Malaysians vote in general election amid political instability


Malaysians began voting Saturday in a general election pitting the ruling coalition of Prime Minister Ismail Sabri Yaakob against three other coalitions, amid political instability in the country that has seen three leadership changes in the past four years.

At stake is control of the 222 seats in the House of Representatives, the lower house of parliament, and 116 seats in 3 state assemblies.

Polls forecast no clear winner among the coalitions, with Malaysia experiencing fractious politics since the previous 2018 election that saw the ruling National Front coalition, in power since independence, toppled by Pakatan Harapan, or Alliance of Hope, then headed by former Prime Minister Mahathir Mohamad.

The National Front coalition, popularly known as BN, is led by Ismail Sabri’s United Malays National Organization. The coalition vaulted back to power in 2020 after an implosion of the PH caused the collapse of Mahathir’s government.

Stability has been the BN’s watchword during the 14-day election campaign, with economic recovery from the pandemic and government corruption among the top issues.

While the BN has strong support among ethnic Malays in rural areas, the PH, led by former Deputy Prime Minister Anwar Ibrahim, is multi-ethnic and popular among voters in cities.

It is fighting to wrest back power, pledging to curb rising living costs, guarantee the equal rights of all ethnicities and combat corruption.

The other two coalitions are Perikatan Nasional, or National Alliance, led by former Prime Minister Muhyiddin Yassin and the Gerakan Tanah Air, or Homeland Movement, grouping of Malay parties led by Mahathir.

The PN, formerly the BN’s partner in government, is campaigning as a cleaner alternative to the UMNO to champion the supremacy of ethnic Malays.

Mahathir, the 97-year-old two-time prime minister, has also criticized the UMNO by saying it only fights for money and to save its leaders facing corruption charges from courts and prisons.
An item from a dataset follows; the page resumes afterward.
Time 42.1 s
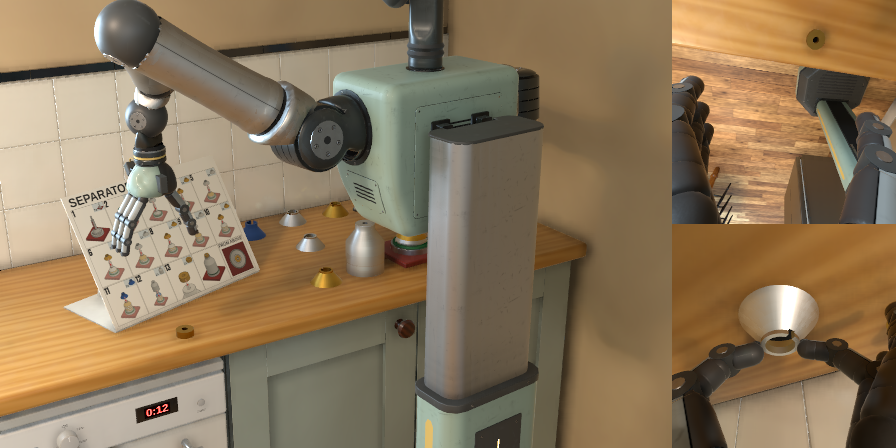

Ethnic Malays form nearly 70 percent of the country’s 32 million population, ethnic Chinese just over 20 percent and Indians nearly 10 percent, with the rest indigenous people.

Voting began at 8 am and will run through 6 pm.

According to the Election Commission, 21.1 million people are eligible to vote, with more than 6 million having recently gained the right to vote following the revision of an election law that lowered the voting age from 21 to 18.